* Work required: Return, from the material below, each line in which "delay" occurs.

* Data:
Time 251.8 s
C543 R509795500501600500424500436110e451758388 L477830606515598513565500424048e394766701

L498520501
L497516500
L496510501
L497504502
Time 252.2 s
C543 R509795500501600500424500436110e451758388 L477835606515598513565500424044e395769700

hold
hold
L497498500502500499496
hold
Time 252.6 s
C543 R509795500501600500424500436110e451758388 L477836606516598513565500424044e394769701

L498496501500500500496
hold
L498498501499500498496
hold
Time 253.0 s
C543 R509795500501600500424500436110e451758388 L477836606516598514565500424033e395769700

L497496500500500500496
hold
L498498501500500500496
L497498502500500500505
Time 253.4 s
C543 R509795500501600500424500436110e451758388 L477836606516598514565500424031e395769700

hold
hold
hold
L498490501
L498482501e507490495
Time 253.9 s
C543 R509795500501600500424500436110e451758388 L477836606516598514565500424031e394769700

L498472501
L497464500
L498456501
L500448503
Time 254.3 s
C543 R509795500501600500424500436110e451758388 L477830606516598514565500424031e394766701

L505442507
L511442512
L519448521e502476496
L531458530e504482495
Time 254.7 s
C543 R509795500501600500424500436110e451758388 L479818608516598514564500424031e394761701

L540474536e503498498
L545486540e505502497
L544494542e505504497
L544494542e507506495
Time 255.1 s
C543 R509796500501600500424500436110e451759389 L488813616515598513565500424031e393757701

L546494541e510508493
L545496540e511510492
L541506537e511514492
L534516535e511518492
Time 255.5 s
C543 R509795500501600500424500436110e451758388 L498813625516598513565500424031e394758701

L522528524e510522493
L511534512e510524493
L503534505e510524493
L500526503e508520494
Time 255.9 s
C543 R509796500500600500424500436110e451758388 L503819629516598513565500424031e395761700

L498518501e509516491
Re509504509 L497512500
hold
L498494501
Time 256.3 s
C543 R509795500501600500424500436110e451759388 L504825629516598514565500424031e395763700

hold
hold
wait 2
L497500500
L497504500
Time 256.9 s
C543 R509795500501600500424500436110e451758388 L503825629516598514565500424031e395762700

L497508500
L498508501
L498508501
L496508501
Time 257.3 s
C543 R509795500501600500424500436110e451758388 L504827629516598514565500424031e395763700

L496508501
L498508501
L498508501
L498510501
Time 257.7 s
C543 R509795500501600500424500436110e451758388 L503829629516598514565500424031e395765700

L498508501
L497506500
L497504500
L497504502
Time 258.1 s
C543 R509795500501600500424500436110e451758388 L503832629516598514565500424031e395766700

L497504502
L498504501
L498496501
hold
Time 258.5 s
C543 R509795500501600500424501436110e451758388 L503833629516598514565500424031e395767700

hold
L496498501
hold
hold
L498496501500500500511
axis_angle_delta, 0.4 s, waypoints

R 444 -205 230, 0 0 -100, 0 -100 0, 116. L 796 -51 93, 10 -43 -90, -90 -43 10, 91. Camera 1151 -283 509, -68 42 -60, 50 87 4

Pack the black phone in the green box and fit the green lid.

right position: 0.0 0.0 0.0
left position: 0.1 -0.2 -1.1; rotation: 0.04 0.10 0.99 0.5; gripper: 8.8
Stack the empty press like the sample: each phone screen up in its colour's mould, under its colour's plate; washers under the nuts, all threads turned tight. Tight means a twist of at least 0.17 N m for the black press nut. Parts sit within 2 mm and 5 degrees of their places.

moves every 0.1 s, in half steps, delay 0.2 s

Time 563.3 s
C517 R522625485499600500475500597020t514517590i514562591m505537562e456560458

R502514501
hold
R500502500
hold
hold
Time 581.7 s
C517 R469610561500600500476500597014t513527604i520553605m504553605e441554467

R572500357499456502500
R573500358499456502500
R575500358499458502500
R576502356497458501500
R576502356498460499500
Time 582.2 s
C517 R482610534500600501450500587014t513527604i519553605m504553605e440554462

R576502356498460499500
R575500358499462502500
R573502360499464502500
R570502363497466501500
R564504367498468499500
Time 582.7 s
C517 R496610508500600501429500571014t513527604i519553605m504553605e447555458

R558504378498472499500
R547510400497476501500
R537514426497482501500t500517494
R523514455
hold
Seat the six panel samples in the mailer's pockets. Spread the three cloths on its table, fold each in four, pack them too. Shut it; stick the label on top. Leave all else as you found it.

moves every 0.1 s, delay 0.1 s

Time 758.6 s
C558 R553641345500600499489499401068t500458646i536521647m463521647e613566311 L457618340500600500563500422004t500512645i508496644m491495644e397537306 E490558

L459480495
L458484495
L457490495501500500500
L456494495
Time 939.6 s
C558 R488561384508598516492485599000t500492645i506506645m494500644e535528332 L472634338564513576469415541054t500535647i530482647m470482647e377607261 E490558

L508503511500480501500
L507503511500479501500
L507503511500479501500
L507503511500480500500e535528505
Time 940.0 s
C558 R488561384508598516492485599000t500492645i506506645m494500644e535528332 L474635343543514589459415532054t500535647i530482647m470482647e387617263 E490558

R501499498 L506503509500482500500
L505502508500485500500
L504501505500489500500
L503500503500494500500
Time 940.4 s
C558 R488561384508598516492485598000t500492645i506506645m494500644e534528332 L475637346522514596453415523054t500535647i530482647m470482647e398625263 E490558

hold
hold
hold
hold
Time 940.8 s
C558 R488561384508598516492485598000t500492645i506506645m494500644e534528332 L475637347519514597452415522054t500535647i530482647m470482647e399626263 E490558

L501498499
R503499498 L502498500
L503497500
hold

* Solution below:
moves every 0.1 s, in half steps, delay 0.2 s
moves every 0.1 s, delay 0.1 s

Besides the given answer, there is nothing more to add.